In spite of the squalid, if beautifully spoken, narration of her aunt’s death, Eliza possesses an element of sincerity in contrast to the silly affectation of Miss Clara Eynsford-Hill’s attempt to duplicate the “new manner of small talk.” After Eliza leaves, Mrs. Eynsford-Hill asserts that she cannot become accustomed to young ladies using such words as “bloody,” “beastly,” and “filthy,” and so forth. Actually, Shaw himself was put off by “proper” young ladies, such as Clara, attempting to use common expressions; he once maintained that “a flower girl’s conversation is much more picturesque, [and has] much better rhetoric, [is] much more concise, interesting, and arresting than the conversation of the drawing-room, and that the moment she begins to speak beautifully she gains an advantage by the intensity of her experience and the strength of her feeling about it.”
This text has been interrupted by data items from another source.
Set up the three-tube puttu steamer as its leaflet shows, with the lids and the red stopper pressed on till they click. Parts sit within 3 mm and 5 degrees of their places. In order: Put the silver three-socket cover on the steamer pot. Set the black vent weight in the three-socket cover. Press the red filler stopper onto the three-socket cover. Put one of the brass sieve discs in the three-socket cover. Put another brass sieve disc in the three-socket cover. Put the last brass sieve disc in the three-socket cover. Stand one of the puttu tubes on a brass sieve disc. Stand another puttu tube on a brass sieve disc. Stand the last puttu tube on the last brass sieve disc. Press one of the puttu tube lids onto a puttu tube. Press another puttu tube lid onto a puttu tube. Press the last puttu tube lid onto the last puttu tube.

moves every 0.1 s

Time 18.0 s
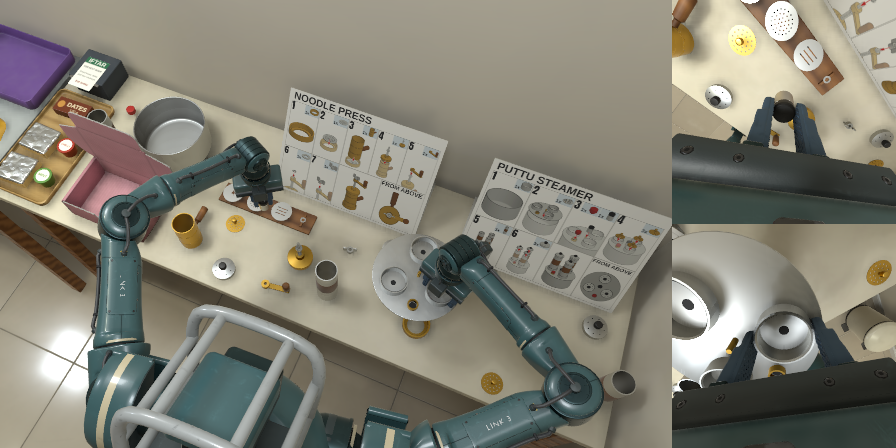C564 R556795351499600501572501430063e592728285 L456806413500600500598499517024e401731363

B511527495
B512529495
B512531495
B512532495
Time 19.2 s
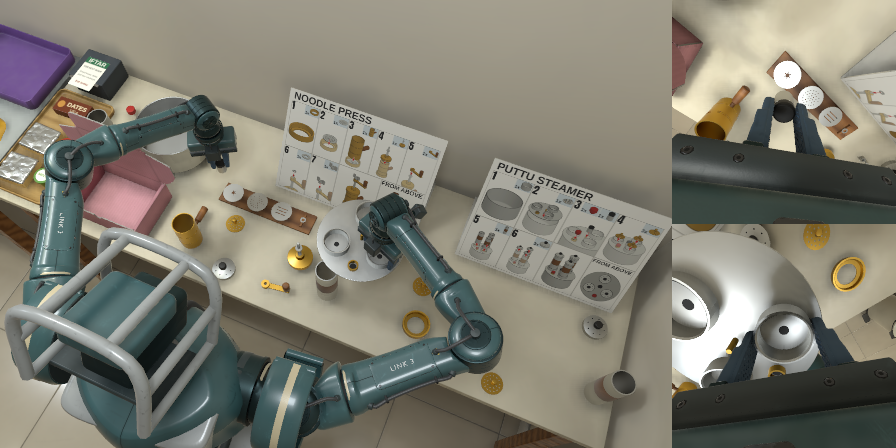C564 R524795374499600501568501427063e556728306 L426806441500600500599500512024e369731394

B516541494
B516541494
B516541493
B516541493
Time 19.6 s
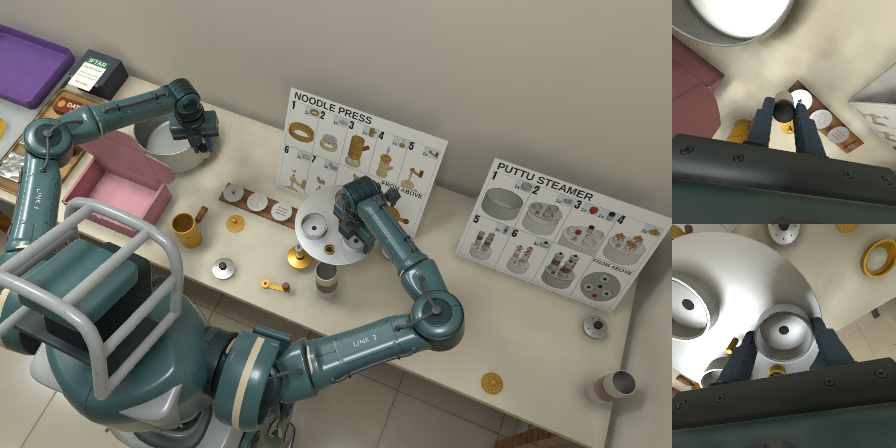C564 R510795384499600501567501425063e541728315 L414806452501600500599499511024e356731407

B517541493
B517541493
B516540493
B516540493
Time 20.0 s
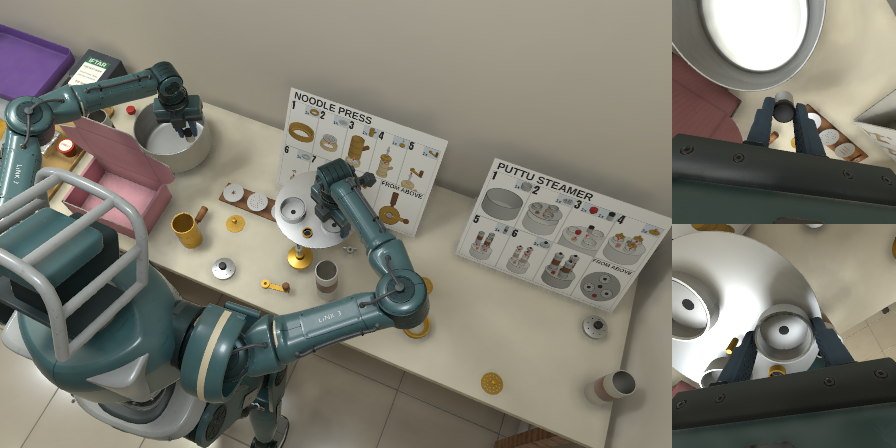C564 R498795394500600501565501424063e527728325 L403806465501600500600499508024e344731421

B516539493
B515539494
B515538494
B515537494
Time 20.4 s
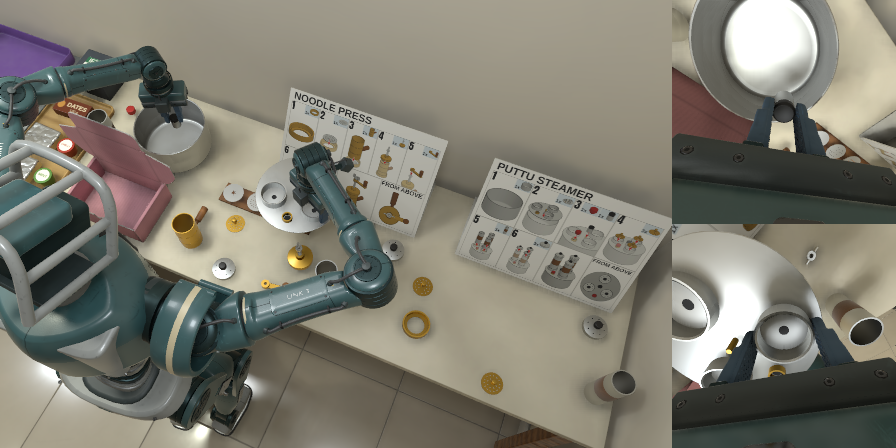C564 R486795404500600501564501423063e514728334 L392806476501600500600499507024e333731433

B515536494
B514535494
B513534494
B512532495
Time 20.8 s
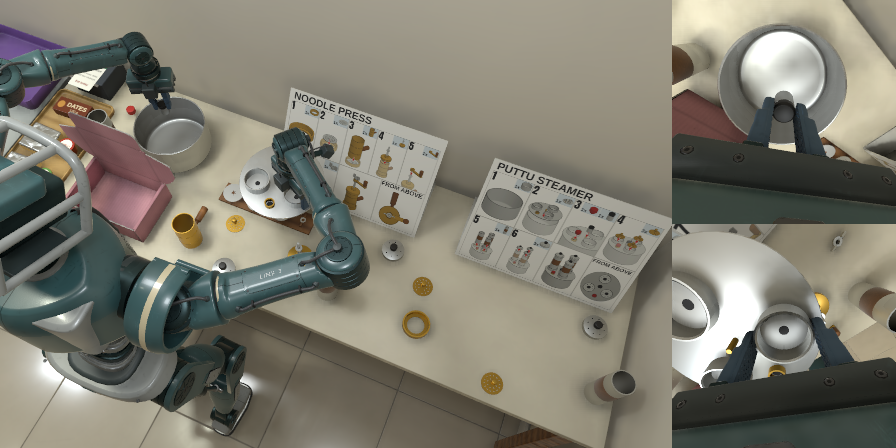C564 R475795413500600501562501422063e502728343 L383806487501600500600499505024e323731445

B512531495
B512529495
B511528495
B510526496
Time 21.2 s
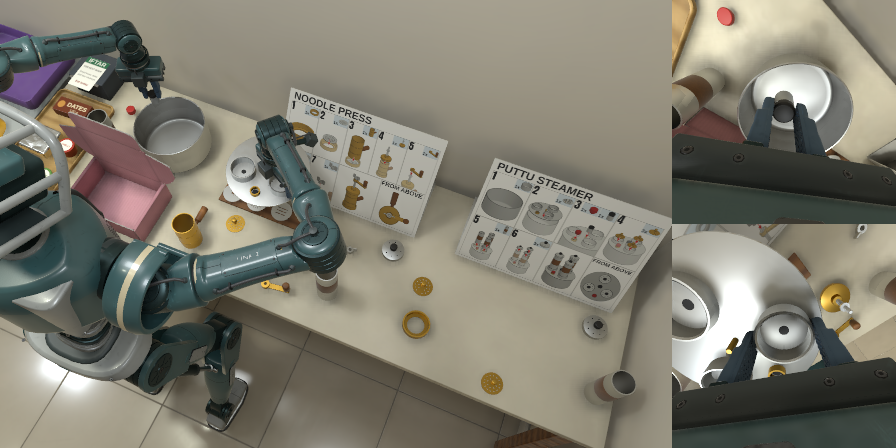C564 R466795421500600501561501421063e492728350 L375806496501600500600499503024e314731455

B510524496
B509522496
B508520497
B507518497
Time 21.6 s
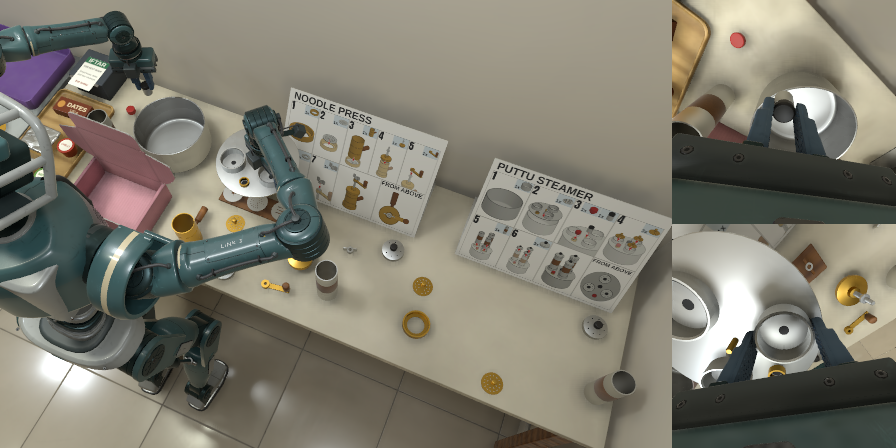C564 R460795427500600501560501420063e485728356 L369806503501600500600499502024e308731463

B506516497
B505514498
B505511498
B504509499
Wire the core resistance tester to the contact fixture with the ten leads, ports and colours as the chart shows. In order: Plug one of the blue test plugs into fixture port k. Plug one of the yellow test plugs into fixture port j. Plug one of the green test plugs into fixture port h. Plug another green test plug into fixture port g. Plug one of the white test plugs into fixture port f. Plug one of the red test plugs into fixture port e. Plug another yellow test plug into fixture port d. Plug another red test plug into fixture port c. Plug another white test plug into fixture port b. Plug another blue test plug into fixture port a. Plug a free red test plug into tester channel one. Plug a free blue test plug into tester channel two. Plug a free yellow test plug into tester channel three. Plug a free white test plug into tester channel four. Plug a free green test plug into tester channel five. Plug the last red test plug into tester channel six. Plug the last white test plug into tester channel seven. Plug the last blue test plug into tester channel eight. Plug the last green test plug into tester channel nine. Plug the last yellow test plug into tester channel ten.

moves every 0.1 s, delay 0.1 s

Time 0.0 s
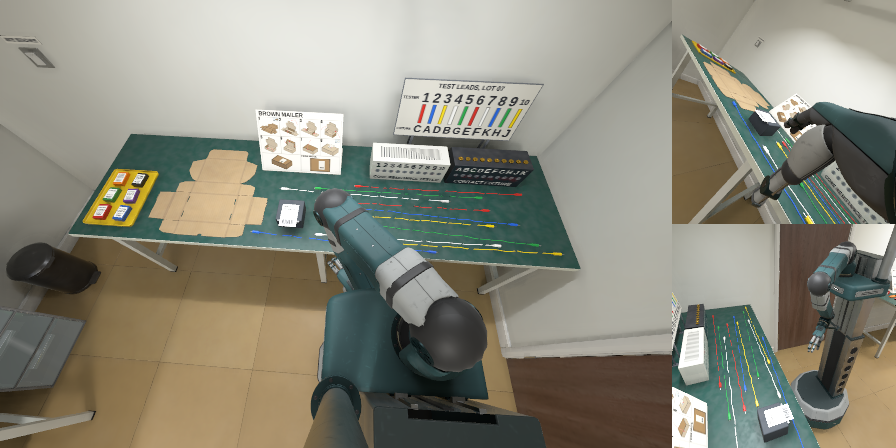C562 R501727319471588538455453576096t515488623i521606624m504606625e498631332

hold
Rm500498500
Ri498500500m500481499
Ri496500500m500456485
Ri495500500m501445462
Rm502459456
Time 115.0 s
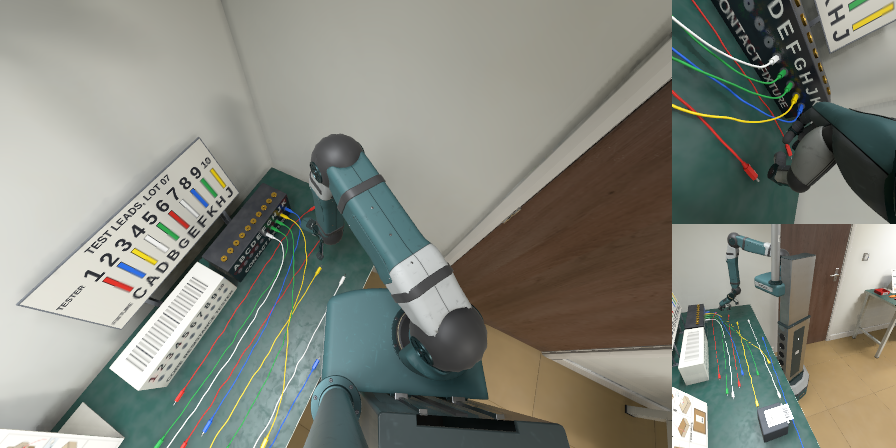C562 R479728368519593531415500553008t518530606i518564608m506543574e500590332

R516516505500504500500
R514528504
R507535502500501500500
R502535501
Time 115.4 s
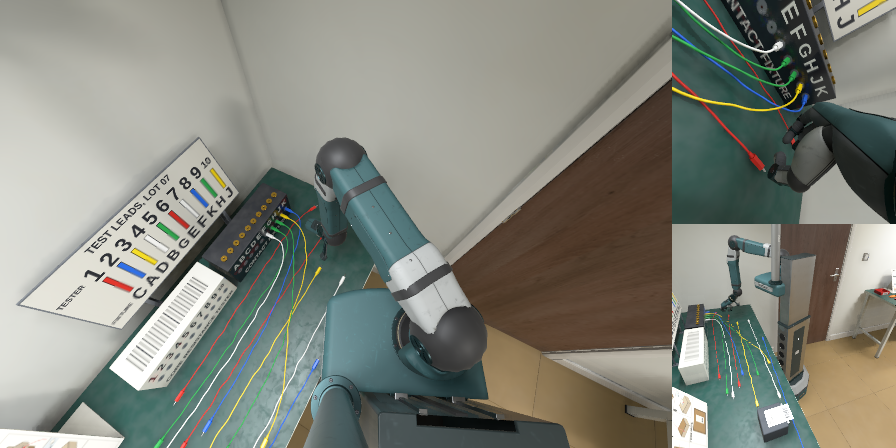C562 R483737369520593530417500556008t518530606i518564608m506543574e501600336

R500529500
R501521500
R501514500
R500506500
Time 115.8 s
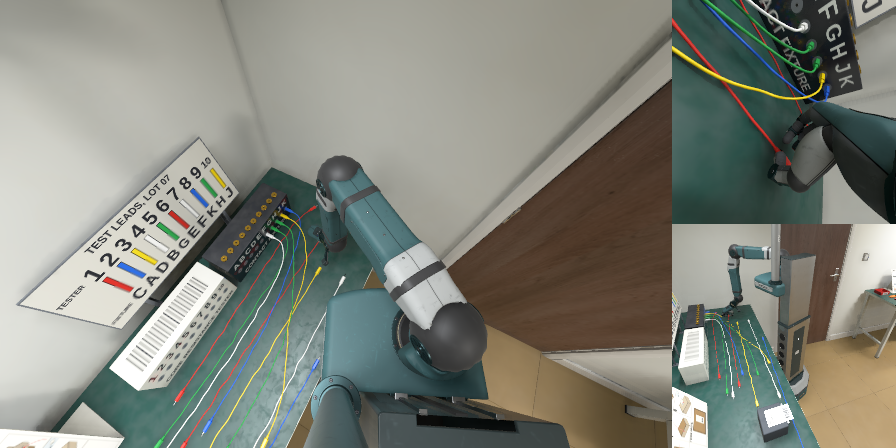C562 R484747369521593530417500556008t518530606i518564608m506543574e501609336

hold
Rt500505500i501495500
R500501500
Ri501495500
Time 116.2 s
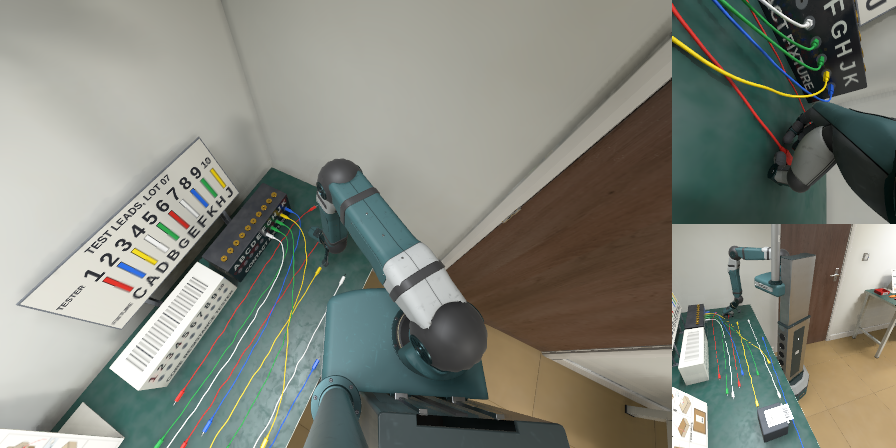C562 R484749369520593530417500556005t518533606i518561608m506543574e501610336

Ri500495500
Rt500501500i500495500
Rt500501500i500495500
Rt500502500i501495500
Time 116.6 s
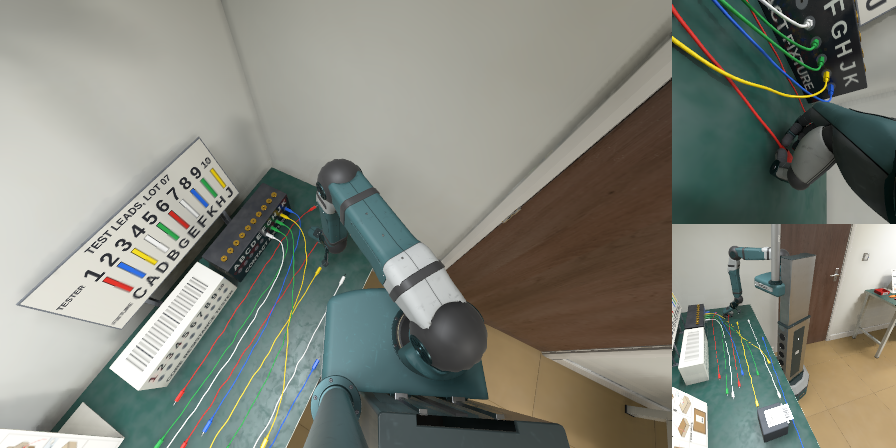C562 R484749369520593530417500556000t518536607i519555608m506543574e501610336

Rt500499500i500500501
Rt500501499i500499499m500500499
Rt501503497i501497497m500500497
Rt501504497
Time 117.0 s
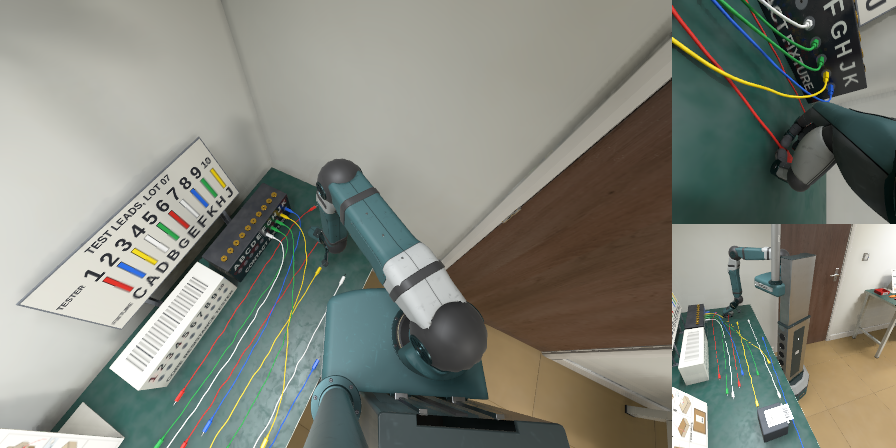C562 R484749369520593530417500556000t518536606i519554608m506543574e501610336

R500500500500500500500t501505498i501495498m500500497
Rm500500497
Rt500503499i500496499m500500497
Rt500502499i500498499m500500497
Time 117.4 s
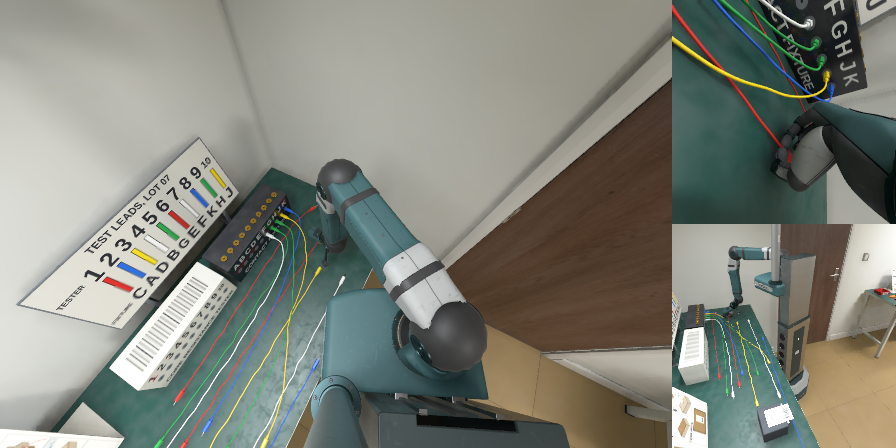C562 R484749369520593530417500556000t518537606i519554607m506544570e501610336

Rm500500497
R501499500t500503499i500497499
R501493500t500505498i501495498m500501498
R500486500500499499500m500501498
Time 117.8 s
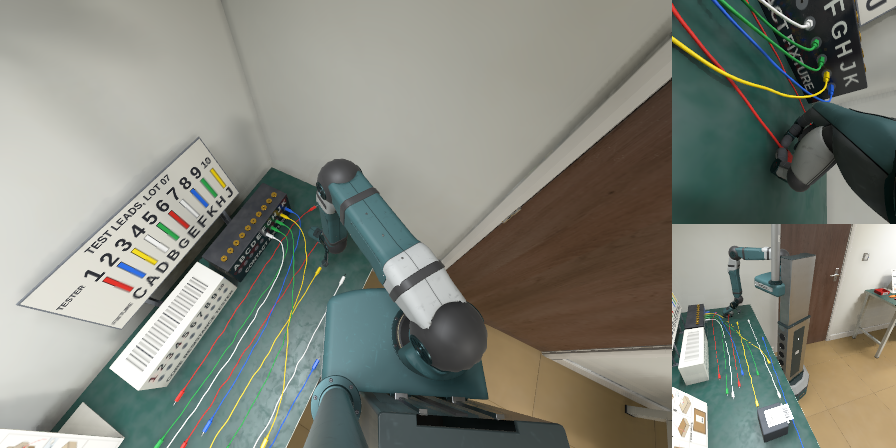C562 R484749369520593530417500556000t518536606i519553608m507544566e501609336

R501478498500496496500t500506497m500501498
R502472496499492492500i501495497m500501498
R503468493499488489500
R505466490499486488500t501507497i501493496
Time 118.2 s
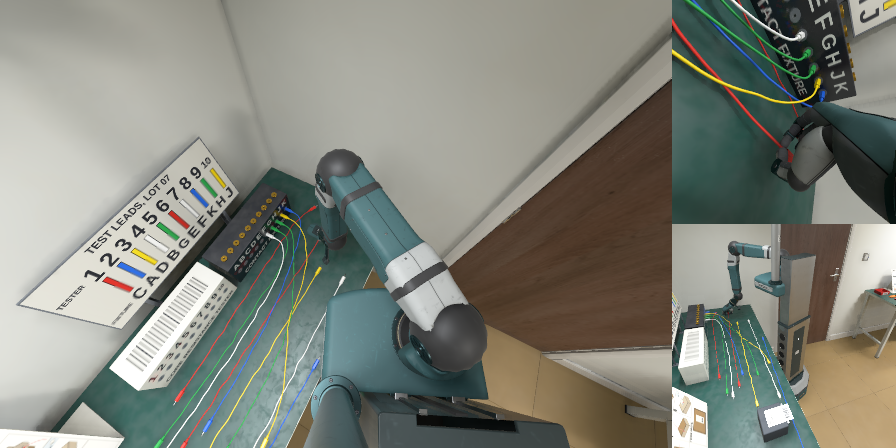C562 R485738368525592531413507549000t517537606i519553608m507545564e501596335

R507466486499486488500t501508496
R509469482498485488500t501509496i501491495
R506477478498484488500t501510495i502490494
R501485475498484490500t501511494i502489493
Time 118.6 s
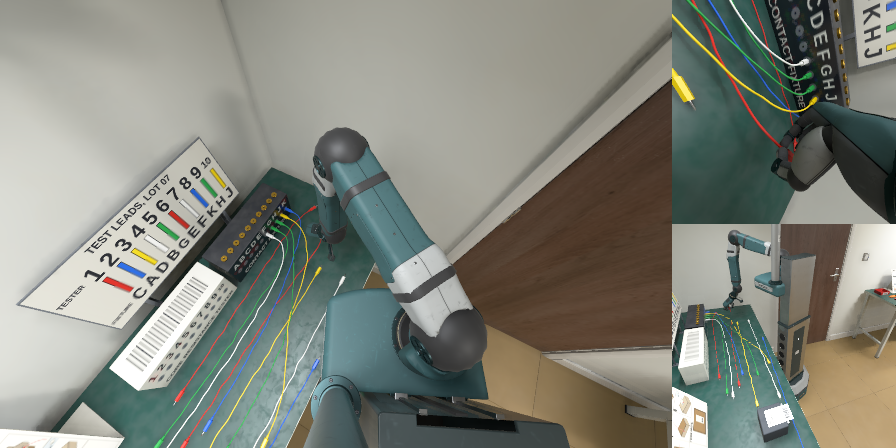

After Eliza departs, Mrs. Higgins also comments on the disparity between Eliza’s speech and her subject matter. As noted, part of Eliza’s problem is that she is learning the English language anew from Professor Henry Higgins, who (despite the fact that he is a professor) uses speech which is not fit for the drawing room. Mrs. Higgins then returns to Shaw’s original Pygmalion theme when she points out that Eliza is a triumph of Higgins’ art and the art of the dressmaker; but that Eliza is not yet a presentable person. She is only partially carved. The thrill of the experiment for Higgins is also part of the Pygmalion theme; as he tells his mother: “You have no idea how frightfully interesting it is to take a human being and change her into a quite different human being by creating a new speech for her.” Higgins, then, is clearly the artist, Pygmalion, and Eliza is Galatea: The only difference between life and the myth is that here the artist is not falling in love with his creation and, ultimately, he will not be able to control his own creation. Ultimately, Eliza will have a soul and a will of her own, completely independent of her creator. At present, however, her creator is content to be amused by his creation since Eliza loves to mimic all sorts of people, especially all of these people after she, Higgins, and Pickering return home.